Vandana Shiva, Aktivistin, Philosophin
9. Dezember 2015Vandana Shiva ist nicht nur eine der wichtigsten Ökofeministinnen der Welt, sondern für viele Umweltschützer eine philosophisch-spirituelle Instanz. Von einer Traube hektischer Assistenten, Journalisten und Fans umringt, kommt sie am Konferenzzentrum an, die einen zerren nach links, die anderen nach rechts. Sie lächelt. Endlich im Saal, diskutiert sie mit jungen Aktivisten über den drohenden Untergang der Welt - und lächelt. Eine junge Aktivistin bricht in Tränen aus, aus lauter Frustration, dass "die da drüben" in den Verhandlungsräumen, wo keine Aktivisten, sondern nur Delegierte Zutritt haben, "die Realität nicht sehen und nichts tun." Vandana Shiva lächelt weiter:"Die Lösung ist nicht, dass wir daran verzweifeln." Weitermachen, aber ohne Verzweiflung, Angst, Frustration, sondern mit einem "offenen Herzen", das ist ihre Nachricht.

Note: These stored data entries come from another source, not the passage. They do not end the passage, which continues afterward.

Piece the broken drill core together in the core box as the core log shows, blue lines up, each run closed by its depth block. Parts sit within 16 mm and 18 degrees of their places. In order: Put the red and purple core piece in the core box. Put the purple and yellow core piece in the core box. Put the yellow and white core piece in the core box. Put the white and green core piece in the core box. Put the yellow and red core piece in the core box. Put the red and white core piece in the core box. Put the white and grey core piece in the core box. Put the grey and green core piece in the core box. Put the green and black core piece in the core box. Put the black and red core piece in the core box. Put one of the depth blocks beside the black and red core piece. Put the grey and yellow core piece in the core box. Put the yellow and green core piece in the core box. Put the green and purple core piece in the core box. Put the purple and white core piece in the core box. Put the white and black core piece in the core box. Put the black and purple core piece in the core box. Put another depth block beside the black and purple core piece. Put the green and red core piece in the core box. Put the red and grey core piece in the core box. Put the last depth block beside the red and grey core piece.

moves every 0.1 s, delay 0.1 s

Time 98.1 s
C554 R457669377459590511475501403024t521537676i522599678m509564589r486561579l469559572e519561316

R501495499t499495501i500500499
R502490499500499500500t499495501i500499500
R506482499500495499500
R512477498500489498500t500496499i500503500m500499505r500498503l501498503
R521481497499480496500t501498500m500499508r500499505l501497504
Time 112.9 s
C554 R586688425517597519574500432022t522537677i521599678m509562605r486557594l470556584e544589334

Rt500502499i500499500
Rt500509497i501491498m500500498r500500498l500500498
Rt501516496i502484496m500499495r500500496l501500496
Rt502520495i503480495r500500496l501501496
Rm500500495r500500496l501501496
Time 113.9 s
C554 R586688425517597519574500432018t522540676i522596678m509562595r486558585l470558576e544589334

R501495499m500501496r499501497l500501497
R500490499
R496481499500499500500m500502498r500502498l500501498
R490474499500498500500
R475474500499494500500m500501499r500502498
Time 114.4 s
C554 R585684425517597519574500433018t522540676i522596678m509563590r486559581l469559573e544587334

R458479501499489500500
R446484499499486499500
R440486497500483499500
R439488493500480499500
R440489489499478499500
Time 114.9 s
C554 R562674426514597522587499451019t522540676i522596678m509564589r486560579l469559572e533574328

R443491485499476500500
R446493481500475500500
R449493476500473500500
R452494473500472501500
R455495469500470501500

Die Ökofeministin ist Trägerin des „Right Livelihood Award“, dem alternativen Nobelpreis, Mitglied im Club of Rome. Außerdem: promovierte Quantenphysikerin und Saatgutschützerin, die in Indien Alternativen zu gentechnisch verändertem, patentierten Monsanto-Saatgut etabliert. Das Klimaproblem, sagt Vandana Shiva, sei auch ein Machtproblem, denn die mächtigeren Länder, die den Klimawandel verursacht hätten, wollten dafür keine Verantwortung übernehmen. Was ist ihre Nachricht an die Politiker, die nebenan in der abgeriegelten „Blue Zone“ diskutieren?

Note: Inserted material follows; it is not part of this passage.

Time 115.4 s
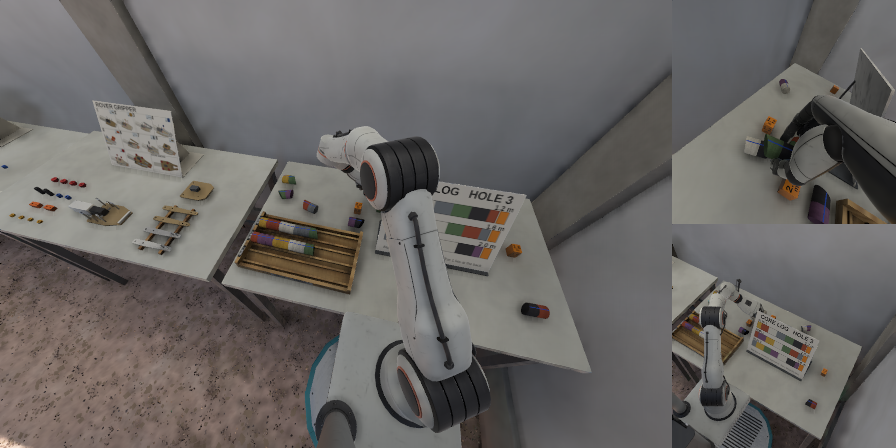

Shiva wuchs im indischen Himalaya auf. Mit ihrem Vater, einem Forstwirt, streifte sie viel durch das Gebirge. Wie beeinflusst der Klimawandel ihre Heimat? "Es gibt intensive Regenfälle, Überflutungen. In 2013 wurden 20.000 Menschen in meiner Heimatregion einfach weggewaschen. Und unsere Gletscher schmelzen. Der Gangotri-Gletscher, aus dem der Ganges entspringt, schrumpft 23 Meter pro Jahr. Beständige Flüsse wie der Ganges, die die indische Zivilisation und Landwirtschaft für Zehntausend Jahre unterstützt haben, werden in der absehbaren Zukunft zu saisonalen Flüssen. Das bedeutet den Tod einer Zivilisation." Shiva meint: Jetzt steht alles auf dem Spiel.
Was gibt ihr die Motivation, immer weiterzumachen? "Wenn du mit der Erde arbeitest, Samen pflanzst, das gibt dir viel Hoffnung. Denn aus einem Samen werden Tausende. Und die Erde gibt uns so viel mehr, als wir ihr geben. Diese Arbeit ist wie ein Jungbrunnen. Und ich fokussiere mich nicht auf die Zerstörung, sondern auf konstruktive Aktionen, Solidarität und Menschen." Die COP21 drehe sich um Menschen, ganz normale Bürger. An die Verhandlungsräume gerichtet, sagt sie: "Da findet eine Show statt. Aber das, was in Zukunft entscheidend sein wird, ist das hier, denn hier gibt es Engagement." Und das gebe ihr Hoffnung.